Solo sighed and relaxed. "Then an atomic bomb is involved?"
DeVry said, "At least, an atomic device is rumored to be entangled in the affair. Yes. Here's what happened. One of your people, in Tokyo on a tangential matter, came across a spy for Thrush. The man was badly wounded, his stomach laid open with knife wounds. He would have no reason to lie, and your man says he was conscious and not delirious, which is what I suspected when I first heard what he'd revealed. The plan is to attack a city inside the continental United States with an atomic device—and, according to the spy, that device and the operation is almost ready. Time is running out."
"All of this certainly reconciles with every bit of the information we gathered which put us onto this Tixe Ylno matter in the first place," Waverly said.
"I may as well tell you, I remain somewhat skeptical," DeVry said. "I cannot help but doubt the plausibility of this information, even though we naturally must run it down. We can't ignore it."
"Not in the light of all our other facts about the activities of this Tixe Ylno," Waverly said.
"The point that makes me most doubtful," DeVry said, "is the matter of an outsider striking at the United States with an atomic device. Not with our early warning system. It just isn't practical."

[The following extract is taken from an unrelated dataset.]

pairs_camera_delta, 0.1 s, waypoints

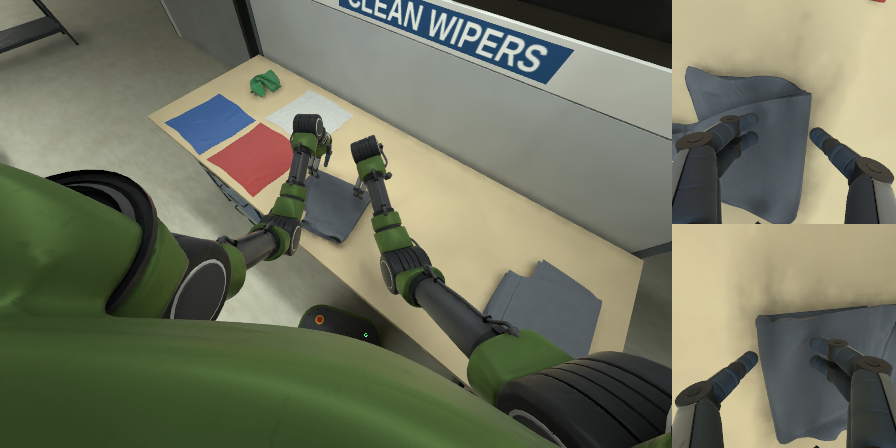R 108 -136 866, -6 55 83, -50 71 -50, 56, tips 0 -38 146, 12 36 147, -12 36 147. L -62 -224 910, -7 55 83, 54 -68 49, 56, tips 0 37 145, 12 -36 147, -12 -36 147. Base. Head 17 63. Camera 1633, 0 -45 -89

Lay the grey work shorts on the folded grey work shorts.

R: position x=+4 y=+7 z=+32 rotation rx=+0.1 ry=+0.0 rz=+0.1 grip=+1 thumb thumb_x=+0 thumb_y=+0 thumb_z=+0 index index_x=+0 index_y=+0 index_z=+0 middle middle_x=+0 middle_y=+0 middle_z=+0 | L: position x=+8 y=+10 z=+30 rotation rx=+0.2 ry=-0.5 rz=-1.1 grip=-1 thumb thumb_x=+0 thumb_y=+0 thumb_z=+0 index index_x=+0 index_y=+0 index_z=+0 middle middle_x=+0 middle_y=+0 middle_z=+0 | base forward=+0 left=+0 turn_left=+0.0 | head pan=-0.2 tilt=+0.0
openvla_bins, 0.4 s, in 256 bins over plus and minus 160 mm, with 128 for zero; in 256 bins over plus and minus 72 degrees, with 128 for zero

"It's just nightmarish enough to be possible," Solo said.
Waverly nodded. "The one important matter that evolves from what we have to this moment—whether such a plot actually is in the works or not, and whether a strike could be successfully delivered against us from without or not, whether it is fact or hoax—is that we must get to this person Tixe Ylno. Whoever he is, whatever he is, he must be quickly captured, exposed, disarmed."
DeVry exhaled. "For all the reasons I've given you, I've reached my decision to let you people handle this—quietly, and, I pray, quickly."
"I believe you have made a wise decision," Waverly said. "We have reports in our office of Thrush agents, and of apparent outsiders, inquiring of the governments of Red China, Russia, France—even the United States—for atomic components. There is afoot this secret plot to hatch some kind of atomic device that is functional. Beyond that, we have the young woman Baynes-Nee-firth, who arranged through you, Osgood, for our protection. Obviously, you know that she had been in the employ of Thrush for almost a year, gathering classified information from men in sensitive roles at missile sites. Don't doubt that there is such a plot. Thrush allowed that young woman to stay alive only long enough to get to us."
"I failed you then, Mr. DeVry," Solo said quietly. "I'll try not to fail you again."
"You didn't fail, Mr. Solo." DeVry smiled. "Thrush had decreed that girl's death long before she came to me. Her death was one factor that convinced me there might be something to this plot of attack with an atomic device. If these people can build one, then perhaps they have the capability for a strike."